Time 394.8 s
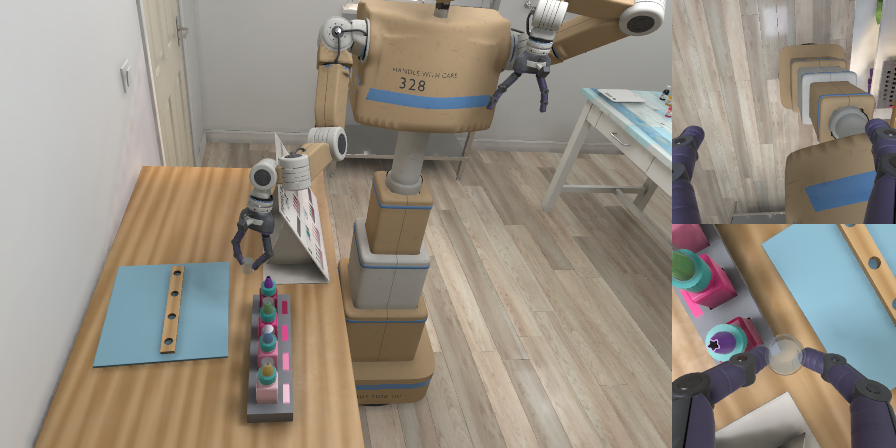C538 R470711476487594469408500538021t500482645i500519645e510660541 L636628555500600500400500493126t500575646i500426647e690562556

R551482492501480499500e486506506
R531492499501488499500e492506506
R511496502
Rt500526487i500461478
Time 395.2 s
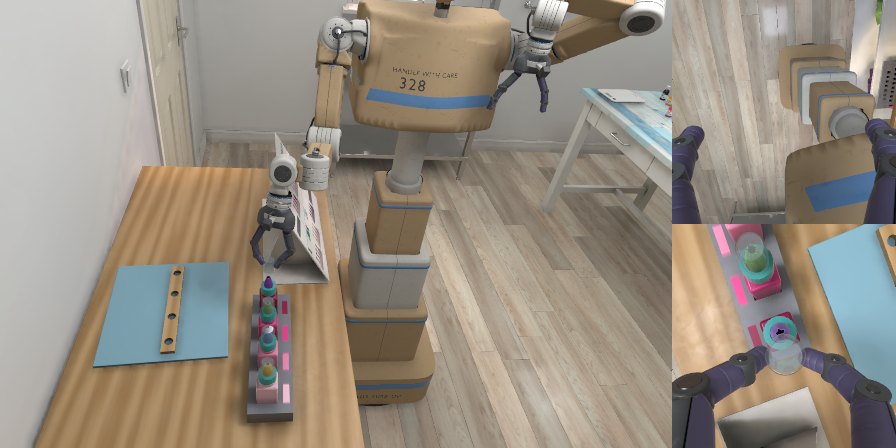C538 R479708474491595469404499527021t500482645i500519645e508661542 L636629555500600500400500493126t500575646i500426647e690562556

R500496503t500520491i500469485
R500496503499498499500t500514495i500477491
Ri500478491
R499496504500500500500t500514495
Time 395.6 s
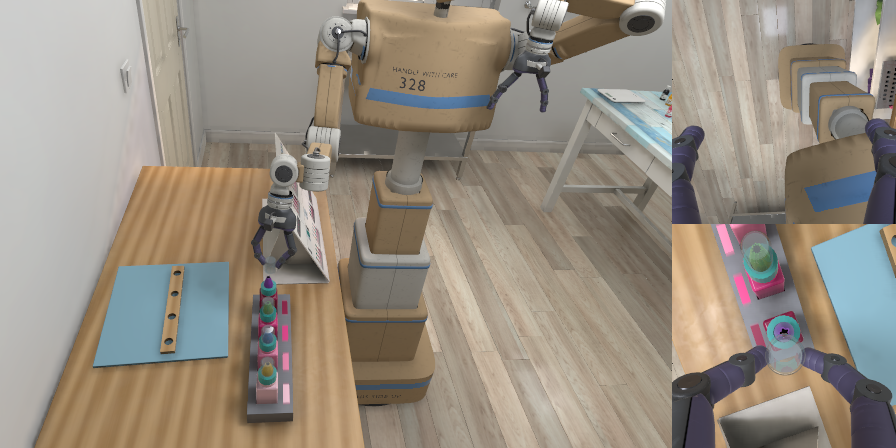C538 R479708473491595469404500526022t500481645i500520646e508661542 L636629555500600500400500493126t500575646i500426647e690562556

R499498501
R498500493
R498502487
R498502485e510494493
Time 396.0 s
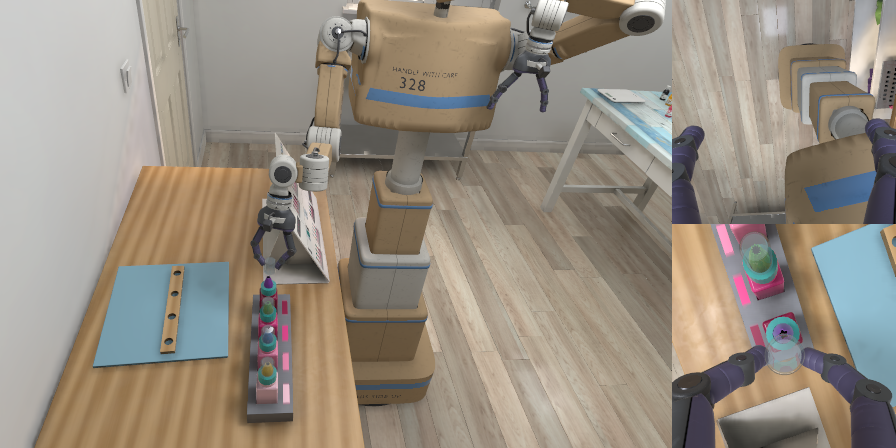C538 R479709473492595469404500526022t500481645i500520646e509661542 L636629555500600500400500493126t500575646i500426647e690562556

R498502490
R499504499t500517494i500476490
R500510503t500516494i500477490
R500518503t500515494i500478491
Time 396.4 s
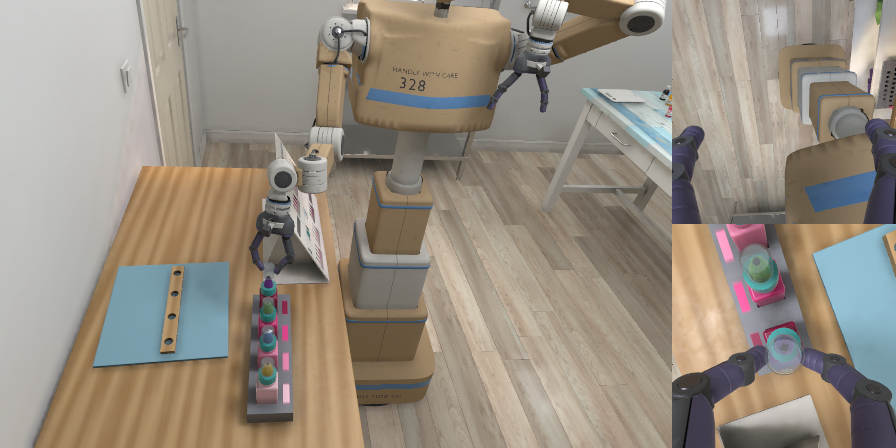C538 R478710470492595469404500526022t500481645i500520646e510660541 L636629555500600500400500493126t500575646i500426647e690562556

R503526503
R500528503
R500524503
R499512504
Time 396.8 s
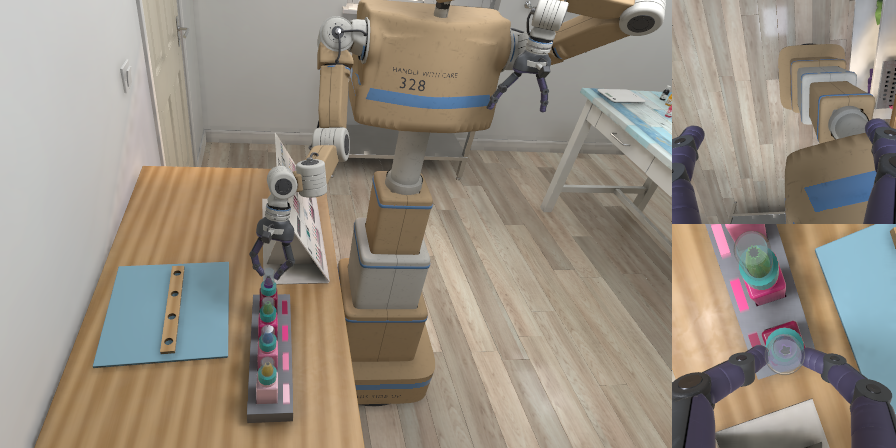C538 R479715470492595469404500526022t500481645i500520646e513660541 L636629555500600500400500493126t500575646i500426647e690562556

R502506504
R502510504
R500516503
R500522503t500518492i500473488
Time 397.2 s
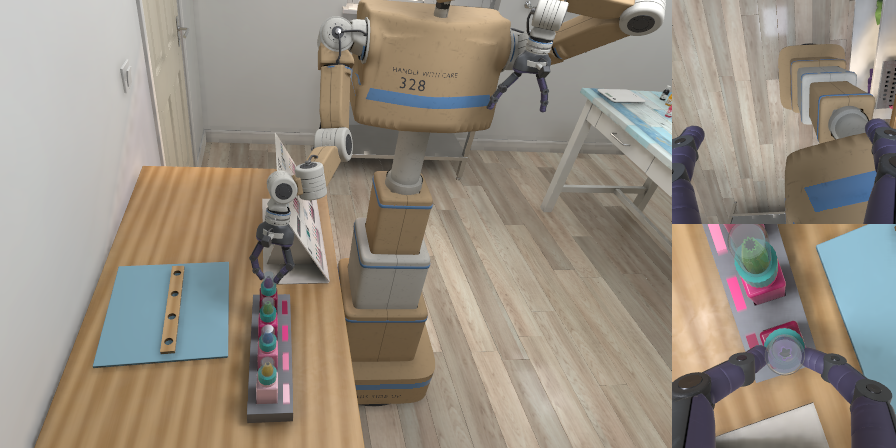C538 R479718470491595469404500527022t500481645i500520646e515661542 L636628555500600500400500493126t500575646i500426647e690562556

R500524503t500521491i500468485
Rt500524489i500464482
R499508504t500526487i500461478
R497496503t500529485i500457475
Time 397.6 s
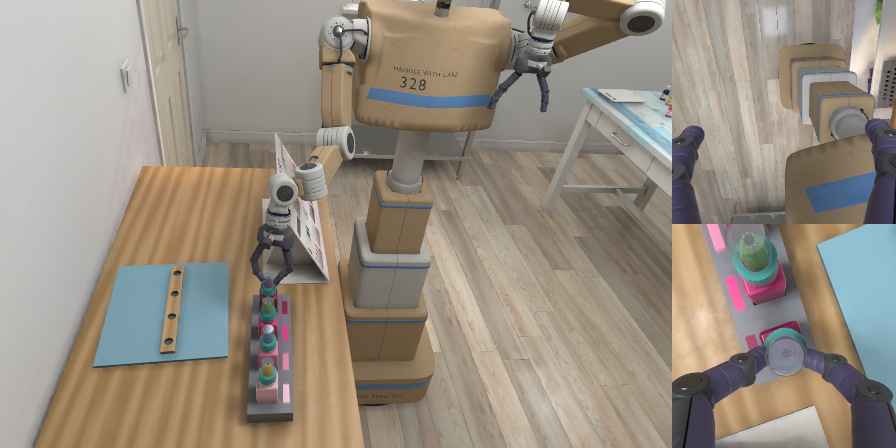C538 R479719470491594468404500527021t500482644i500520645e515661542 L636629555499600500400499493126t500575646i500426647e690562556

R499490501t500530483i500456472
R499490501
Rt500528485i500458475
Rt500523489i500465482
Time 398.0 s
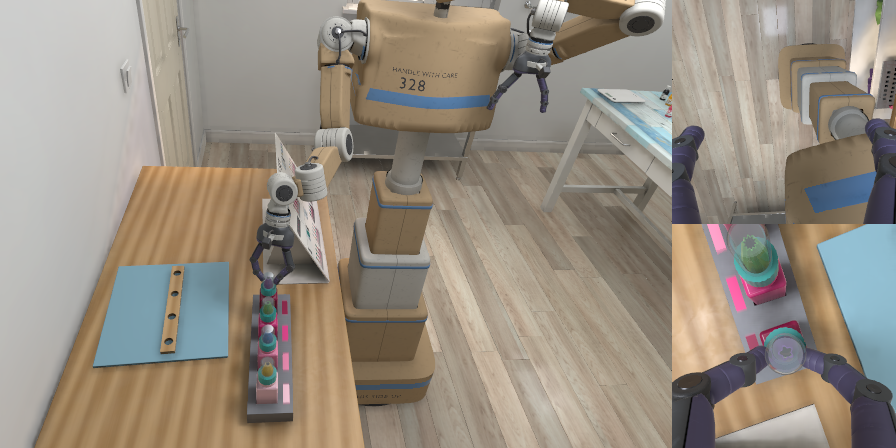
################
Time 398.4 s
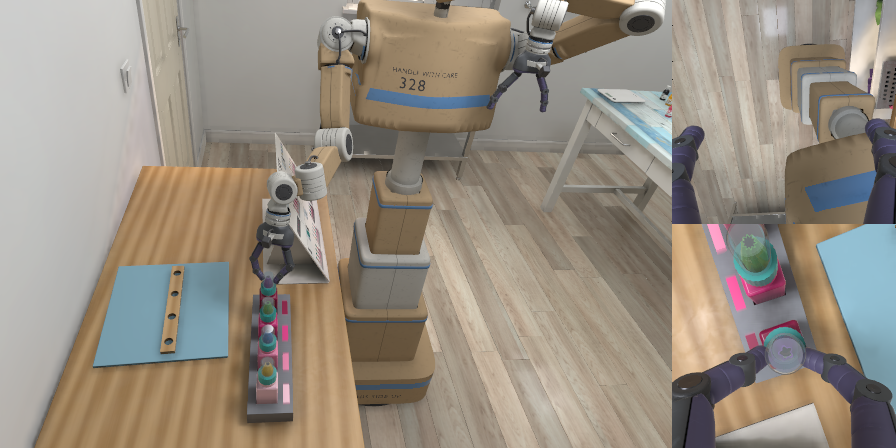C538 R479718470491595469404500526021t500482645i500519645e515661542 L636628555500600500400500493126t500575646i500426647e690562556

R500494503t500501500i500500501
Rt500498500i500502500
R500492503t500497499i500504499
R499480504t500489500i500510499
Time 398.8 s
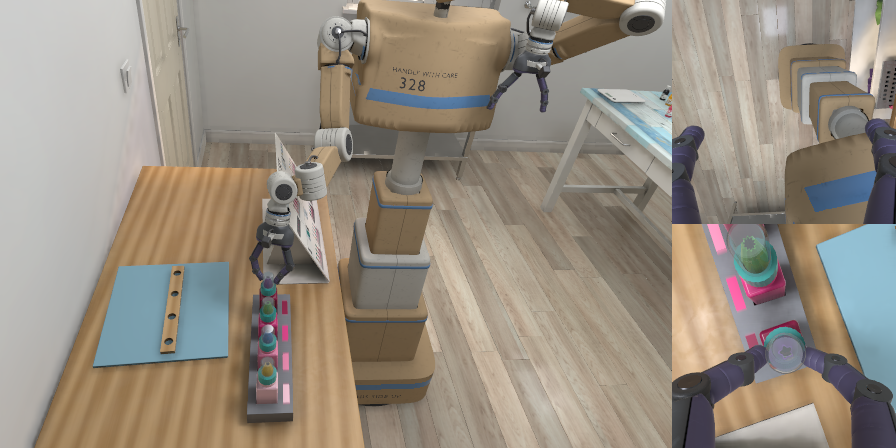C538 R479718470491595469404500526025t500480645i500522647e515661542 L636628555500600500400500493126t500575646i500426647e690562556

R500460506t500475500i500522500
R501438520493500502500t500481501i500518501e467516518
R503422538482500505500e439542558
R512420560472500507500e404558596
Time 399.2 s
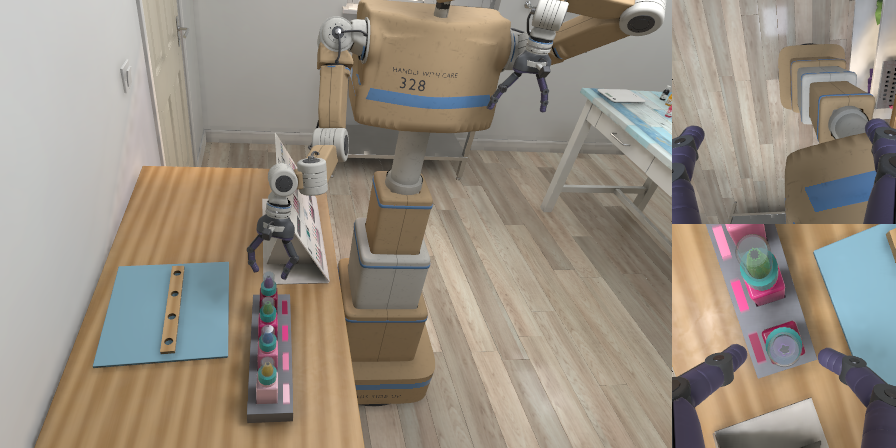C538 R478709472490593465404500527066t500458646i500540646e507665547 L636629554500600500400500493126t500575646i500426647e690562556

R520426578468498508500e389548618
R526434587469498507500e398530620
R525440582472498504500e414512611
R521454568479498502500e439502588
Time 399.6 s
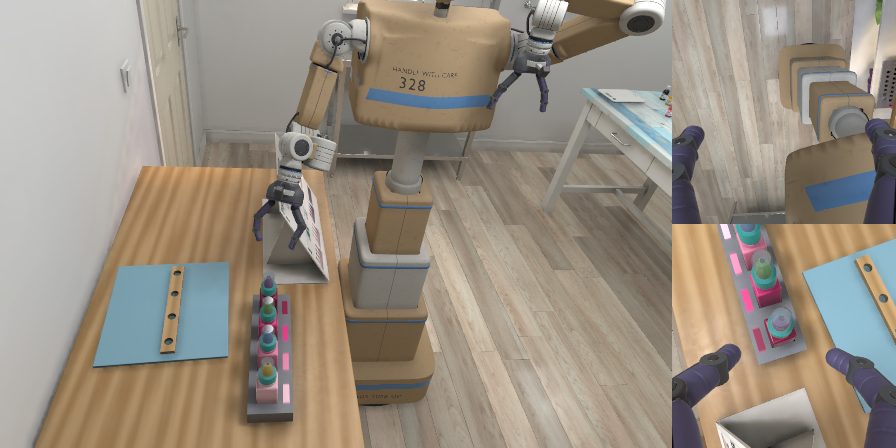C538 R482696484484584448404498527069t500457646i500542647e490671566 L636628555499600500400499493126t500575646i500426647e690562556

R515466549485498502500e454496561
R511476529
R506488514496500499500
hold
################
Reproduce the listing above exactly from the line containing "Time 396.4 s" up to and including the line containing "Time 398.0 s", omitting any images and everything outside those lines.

Time 396.4 s
C538 R478710470492595469404500526022t500481645i500520646e510660541 L636629555500600500400500493126t500575646i500426647e690562556

R503526503
R500528503
R500524503
R499512504
Time 396.8 s
C538 R479715470492595469404500526022t500481645i500520646e513660541 L636629555500600500400500493126t500575646i500426647e690562556

R502506504
R502510504
R500516503
R500522503t500518492i500473488
Time 397.2 s
C538 R479718470491595469404500527022t500481645i500520646e515661542 L636628555500600500400500493126t500575646i500426647e690562556

R500524503t500521491i500468485
Rt500524489i500464482
R499508504t500526487i500461478
R497496503t500529485i500457475
Time 397.6 s
C538 R479719470491594468404500527021t500482644i500520645e515661542 L636629555499600500400499493126t500575646i500426647e690562556

R499490501t500530483i500456472
R499490501
Rt500528485i500458475
Rt500523489i500465482
Time 398.0 s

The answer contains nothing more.